Redwood's energy play removes that constraint by introducing supply-side flexibility. Using recycled EV batteries repurposed as distributed storage and micro-grids means hyperscalers can deploy data centers in locations previously thought impossible due to grid limitations. The solution isn't new grid infrastructure—that takes years. It's redirecting existing battery inventory into storage deployments alongside AI compute.
This explains the strategic investor pattern. Google doesn't invest in startups to generate venture returns. Google invests in startups solving infrastructure constraints that limit Google's own expansion. Same with Nvidia's NVentures. These aren't financial plays. They're supply-chain bets where the investor is securing access to a critical input for their core business.
The timing mirrors other infrastructure unbottlenecking moments. Remember when TSMC became the constraint on semiconductor availability? The race to secure foundry capacity drove capital allocation for years. Or when GPU supply tightened in 2023—suddenly, every AI infrastructure company was competing for Nvidia allocation. Energy storage is hitting that same inflection point. The constraint is visible. The solution exists. The capital is flowing to whoever can remove it first.

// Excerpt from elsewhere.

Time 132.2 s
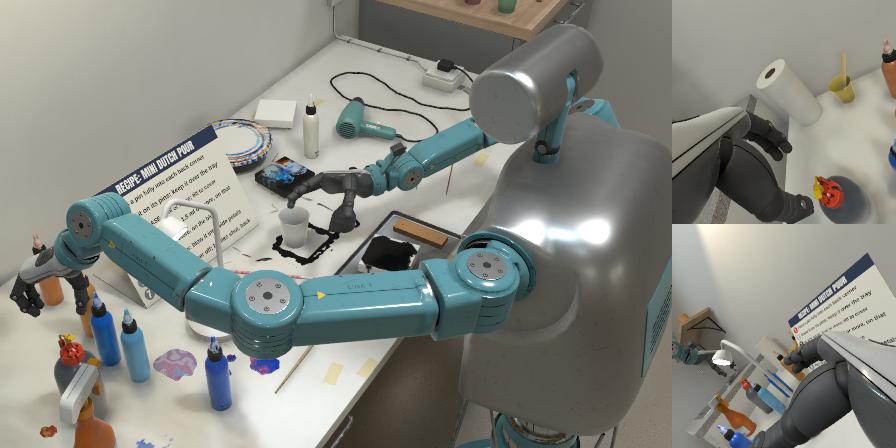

Redwood's advantage is simple: it has feedstock. The 70 percent market share of North American battery recovery isn't just a business metric. It's a moat. For every competitor trying to source used EV batteries for repurposing, Redwood is already processing them. The company quoted on its blog: "As electricity demand surges—driven by AI, data centers, manufacturing and electrification—energy storage is no longer optional; it is essential infrastructure." That's not aspirational. That's competitive positioning. Redwood just made energy storage the critical path item for data center deployment.

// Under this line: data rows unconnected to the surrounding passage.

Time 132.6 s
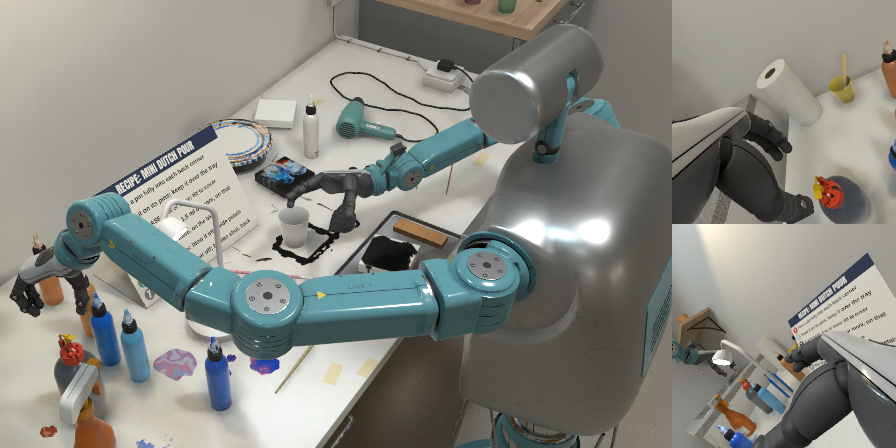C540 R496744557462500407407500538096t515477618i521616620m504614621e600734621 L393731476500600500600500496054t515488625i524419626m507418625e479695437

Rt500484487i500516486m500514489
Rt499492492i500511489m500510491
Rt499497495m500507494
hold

Watch the next threshold: the 20-gigawatt-hour deployment target by 2028. That number translates directly into data center deployment acceleration across the industry. Every gigawatt-hour deployed is a site that previously couldn't get grid approval now moving into construction. Every site moving faster means accelerated capex on compute hardware, cooling systems, and facility infrastructure. The ripple effects touch Nvidia, ASML, and SK Hynix—all reporting capex acceleration same day this funding dropped.
For the market timing: Redwood raised this capital at a moment when electricity demand is the binding constraint everyone's measuring publicly. Google announcing new energy partnerships. Microsoft securing nuclear power deals. Amazon building solar farms. Energy is no longer the hidden infrastructure problem. It's the public, measurable constraint. Redwood's ability to source and deploy storage at scale just became the most visible way to solve it.

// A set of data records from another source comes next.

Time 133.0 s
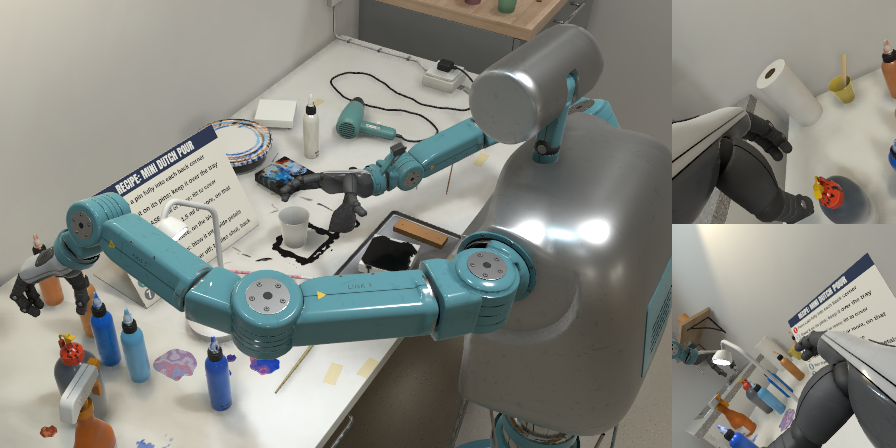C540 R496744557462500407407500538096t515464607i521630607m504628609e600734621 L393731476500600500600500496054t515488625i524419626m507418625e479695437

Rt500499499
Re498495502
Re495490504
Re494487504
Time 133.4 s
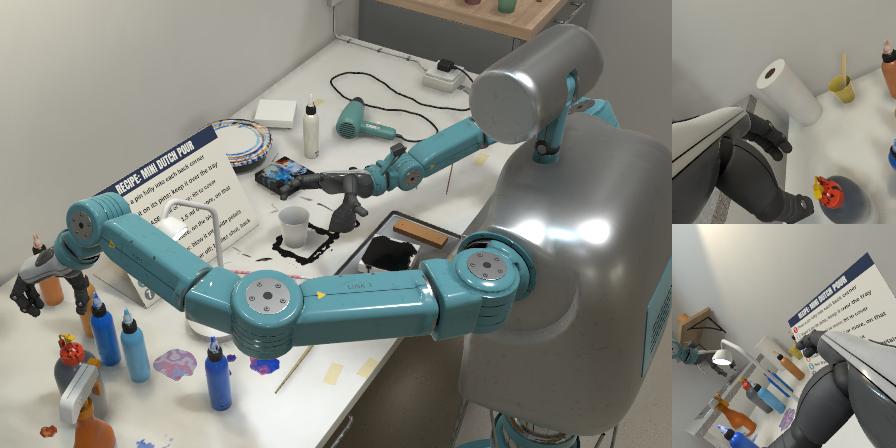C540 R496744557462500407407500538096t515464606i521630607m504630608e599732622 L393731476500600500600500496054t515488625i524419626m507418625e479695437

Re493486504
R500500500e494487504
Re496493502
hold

This funding round marks the inflection where energy storage transitions from climate-tech optional to AI-infrastructure essential. For builders, it means data center expansion constraints are shifting from power availability to other factors—real estate, interconnection timelines, talent. For investors, it signals a new category of returns emerging around energy-as-infrastructure alongside compute. For decision-makers planning data center expansion, the window to lock in power solutions is shrinking as hyperscalers compete for Redwood's deployment capacity. Watch the 2028 deployment timeline—each gigawatt-hour represents an enabled data center. The next threshold: whether competing energy storage players can match Redwood's sourcing advantage.